Mais de 100 mil enfermeiras na Inglaterra, País de Gales e Irlanda do Norte abandonaram o trabalho nesta quinta-feira (15) na maior greve dos 106 anos de história de seu sindicato, o Royal College of Nursing. De acordo com a Sky News [1], cerca de um quarto dos hospitais e equipes comunitárias na Inglaterra, todos os trustes na Irlanda do Norte e todos, exceto um conselho de saúde no País de Gales, estão participando da ação sindical, que está programada para continuar na terça-feira (20).
As enfermeiras britânicas chegaram a um “ponto de crise“, deixando-as sem escolha a não ser fazer greve, disse a presidente do comitê da RCN, Denise Kelly, à Sky.
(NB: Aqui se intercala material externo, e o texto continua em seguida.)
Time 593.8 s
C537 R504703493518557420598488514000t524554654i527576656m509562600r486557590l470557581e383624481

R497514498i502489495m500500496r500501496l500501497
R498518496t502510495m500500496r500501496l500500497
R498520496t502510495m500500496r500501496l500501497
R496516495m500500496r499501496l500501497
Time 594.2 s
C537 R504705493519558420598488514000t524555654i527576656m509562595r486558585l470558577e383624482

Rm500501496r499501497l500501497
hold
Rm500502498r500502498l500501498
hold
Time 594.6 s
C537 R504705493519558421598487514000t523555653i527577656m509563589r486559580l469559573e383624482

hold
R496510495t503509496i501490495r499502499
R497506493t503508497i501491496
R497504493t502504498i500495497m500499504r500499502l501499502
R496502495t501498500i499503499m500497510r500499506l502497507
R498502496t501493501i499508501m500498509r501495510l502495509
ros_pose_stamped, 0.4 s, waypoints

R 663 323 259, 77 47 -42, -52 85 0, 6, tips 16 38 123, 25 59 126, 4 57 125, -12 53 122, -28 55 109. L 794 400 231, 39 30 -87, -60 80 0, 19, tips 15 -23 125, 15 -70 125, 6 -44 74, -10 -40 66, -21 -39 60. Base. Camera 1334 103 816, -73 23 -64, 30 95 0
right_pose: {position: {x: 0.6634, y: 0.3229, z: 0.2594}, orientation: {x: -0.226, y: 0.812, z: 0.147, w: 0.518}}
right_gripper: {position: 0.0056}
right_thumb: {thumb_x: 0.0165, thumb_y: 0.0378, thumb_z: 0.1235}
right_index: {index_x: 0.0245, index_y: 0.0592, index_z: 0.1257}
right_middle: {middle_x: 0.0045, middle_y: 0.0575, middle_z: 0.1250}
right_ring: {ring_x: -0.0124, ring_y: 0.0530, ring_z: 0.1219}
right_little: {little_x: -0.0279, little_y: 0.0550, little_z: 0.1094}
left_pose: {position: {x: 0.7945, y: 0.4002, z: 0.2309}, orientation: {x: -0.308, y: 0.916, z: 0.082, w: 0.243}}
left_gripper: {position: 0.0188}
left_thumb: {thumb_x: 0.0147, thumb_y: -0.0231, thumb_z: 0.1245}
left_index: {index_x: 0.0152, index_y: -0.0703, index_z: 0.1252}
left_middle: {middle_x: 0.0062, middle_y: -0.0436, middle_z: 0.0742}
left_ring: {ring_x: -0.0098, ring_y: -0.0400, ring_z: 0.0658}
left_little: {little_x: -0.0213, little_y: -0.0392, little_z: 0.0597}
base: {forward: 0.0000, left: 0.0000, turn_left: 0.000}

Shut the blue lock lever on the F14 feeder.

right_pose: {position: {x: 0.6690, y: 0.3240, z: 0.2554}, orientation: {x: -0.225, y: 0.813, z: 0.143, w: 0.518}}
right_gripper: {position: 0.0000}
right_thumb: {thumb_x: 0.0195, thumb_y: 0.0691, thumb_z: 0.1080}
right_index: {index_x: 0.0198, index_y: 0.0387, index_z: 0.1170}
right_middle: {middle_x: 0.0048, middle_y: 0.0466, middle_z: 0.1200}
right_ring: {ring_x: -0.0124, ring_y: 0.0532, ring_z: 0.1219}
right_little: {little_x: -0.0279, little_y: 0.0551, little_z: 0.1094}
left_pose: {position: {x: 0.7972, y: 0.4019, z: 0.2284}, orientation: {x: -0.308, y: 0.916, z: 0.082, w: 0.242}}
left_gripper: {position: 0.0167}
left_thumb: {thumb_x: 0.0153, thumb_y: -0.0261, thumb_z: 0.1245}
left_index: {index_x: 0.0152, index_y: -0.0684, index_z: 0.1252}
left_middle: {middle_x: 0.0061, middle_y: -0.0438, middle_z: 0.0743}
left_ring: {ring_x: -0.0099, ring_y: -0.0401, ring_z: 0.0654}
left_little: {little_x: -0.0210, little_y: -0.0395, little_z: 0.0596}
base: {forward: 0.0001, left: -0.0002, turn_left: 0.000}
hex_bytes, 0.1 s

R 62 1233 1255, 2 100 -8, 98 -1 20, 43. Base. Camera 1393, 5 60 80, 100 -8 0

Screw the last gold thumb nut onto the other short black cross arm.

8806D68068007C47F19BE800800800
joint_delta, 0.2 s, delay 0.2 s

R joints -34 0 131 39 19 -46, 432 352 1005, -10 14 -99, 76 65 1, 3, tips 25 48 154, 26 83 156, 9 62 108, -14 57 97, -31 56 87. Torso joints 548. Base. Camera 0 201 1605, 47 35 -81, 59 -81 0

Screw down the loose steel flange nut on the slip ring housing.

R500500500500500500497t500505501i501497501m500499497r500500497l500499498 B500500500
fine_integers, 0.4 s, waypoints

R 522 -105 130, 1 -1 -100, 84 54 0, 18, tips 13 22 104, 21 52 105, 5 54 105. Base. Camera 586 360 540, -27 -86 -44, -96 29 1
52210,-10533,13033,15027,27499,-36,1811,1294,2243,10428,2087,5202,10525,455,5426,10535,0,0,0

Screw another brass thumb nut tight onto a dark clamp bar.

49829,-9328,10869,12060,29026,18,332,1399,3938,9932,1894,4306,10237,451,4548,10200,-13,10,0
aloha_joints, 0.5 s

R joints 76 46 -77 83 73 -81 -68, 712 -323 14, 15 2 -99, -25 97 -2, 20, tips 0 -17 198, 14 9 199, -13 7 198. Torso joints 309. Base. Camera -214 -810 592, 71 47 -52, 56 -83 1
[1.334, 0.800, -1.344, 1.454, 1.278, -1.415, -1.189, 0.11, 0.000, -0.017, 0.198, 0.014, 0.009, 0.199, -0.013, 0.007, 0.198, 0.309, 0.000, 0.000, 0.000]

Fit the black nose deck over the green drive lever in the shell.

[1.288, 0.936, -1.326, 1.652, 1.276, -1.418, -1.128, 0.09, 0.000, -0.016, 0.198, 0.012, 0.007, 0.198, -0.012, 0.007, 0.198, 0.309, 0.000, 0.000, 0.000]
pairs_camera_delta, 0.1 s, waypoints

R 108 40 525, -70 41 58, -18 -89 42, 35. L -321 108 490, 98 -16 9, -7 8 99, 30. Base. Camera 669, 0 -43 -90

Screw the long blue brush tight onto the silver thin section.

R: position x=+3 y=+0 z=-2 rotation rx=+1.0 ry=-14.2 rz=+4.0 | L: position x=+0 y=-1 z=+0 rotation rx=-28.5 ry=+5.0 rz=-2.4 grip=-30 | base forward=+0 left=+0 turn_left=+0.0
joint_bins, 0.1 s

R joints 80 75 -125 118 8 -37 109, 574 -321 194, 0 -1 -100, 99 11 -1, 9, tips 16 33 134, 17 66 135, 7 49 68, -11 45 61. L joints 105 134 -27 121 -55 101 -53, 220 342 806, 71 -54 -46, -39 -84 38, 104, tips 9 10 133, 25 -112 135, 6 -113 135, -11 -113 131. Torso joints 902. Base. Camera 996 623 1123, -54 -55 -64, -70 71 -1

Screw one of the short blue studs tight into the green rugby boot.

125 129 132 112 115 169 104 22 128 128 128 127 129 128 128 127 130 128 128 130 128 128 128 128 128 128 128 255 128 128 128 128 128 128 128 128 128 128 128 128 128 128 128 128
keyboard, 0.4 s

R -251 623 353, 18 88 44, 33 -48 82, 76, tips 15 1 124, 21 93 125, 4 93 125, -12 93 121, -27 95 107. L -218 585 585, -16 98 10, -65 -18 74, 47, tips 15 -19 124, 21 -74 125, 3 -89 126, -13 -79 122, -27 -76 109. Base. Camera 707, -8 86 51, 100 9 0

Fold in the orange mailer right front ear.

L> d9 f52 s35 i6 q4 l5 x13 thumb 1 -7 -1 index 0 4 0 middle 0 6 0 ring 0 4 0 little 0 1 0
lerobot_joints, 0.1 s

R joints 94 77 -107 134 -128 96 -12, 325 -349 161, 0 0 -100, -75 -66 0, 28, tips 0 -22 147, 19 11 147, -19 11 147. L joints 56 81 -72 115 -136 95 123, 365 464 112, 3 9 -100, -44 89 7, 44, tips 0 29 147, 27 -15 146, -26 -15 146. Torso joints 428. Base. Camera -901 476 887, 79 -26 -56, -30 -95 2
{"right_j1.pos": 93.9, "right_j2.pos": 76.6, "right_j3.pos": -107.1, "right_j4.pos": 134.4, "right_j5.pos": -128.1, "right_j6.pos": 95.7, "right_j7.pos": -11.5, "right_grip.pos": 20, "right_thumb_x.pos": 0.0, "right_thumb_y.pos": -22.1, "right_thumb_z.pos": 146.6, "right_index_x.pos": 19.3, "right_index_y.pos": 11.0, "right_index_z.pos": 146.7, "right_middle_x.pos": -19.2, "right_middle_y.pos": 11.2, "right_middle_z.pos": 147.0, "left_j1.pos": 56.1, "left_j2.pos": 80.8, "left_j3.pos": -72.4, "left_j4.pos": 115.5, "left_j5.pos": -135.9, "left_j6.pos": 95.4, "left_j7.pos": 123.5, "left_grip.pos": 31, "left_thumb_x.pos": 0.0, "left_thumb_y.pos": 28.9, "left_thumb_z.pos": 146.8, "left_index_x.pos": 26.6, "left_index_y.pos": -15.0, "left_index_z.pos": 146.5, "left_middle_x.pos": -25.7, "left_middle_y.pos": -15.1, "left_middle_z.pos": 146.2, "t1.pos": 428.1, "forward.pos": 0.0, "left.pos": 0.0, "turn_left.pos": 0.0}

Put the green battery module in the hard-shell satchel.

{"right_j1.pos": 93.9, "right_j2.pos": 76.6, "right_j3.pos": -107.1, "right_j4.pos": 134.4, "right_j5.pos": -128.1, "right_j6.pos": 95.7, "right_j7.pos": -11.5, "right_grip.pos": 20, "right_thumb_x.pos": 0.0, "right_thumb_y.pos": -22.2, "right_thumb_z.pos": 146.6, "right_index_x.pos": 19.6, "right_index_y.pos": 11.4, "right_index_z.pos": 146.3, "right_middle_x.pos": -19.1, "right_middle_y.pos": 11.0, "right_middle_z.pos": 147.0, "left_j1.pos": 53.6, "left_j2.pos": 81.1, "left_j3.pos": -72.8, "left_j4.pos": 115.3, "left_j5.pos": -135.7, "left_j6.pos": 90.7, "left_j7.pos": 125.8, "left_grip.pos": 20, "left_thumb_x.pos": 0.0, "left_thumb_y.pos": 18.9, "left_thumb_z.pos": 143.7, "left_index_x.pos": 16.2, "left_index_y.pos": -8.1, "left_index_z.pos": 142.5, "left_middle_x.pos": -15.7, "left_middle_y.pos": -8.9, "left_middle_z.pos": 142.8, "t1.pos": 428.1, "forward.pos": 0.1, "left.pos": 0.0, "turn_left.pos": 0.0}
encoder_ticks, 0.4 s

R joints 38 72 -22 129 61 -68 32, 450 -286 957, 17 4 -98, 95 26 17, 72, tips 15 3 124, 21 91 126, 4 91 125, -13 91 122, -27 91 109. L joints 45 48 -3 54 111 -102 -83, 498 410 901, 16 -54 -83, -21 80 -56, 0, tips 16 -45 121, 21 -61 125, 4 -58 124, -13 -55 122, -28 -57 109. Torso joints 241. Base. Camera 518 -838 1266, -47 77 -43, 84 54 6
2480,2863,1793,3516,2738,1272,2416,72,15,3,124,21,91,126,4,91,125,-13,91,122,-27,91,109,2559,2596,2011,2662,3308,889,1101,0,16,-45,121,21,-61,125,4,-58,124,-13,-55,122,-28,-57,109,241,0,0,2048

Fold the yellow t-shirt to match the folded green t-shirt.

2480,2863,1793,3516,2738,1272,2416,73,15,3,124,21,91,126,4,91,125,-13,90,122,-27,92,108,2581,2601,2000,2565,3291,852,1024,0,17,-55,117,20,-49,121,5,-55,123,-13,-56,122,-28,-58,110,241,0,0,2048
Citando “anos de cortes salariais em termos reais“, um congelamento salarial de vários anos no setor público e o custo de vida descontrolado, os enfermeiros estão exigindo um aumento salarial de 19% – a taxa de inflação mais cinco pontos. O governo ofereceu um aumento salarial de apenas 4,5% para a maioria dos enfermeiros, com aqueles na extremidade inferior da escala salarial recebendo até 9%. Um porta-voz do primeiro-ministro Rishi Sunak chamou a oferta de “justa e razoável” na quinta-feira, apontando que os enfermeiros tiveram um aumento de 3% no ano passado.
Além dos problemas financeiros, muitos enfermeiros argumentam que a segurança dos pacientes está sendo colocada em risco. Uma matrona comunitária no Hospital St. Thomas, em Londres, disse à Sky que “as enfermeiras estão esgotadas” a ponto de colocar em risco os pacientes, com instalações tão carentes de pessoal que “uma enfermeira está fazendo o trabalho de três“.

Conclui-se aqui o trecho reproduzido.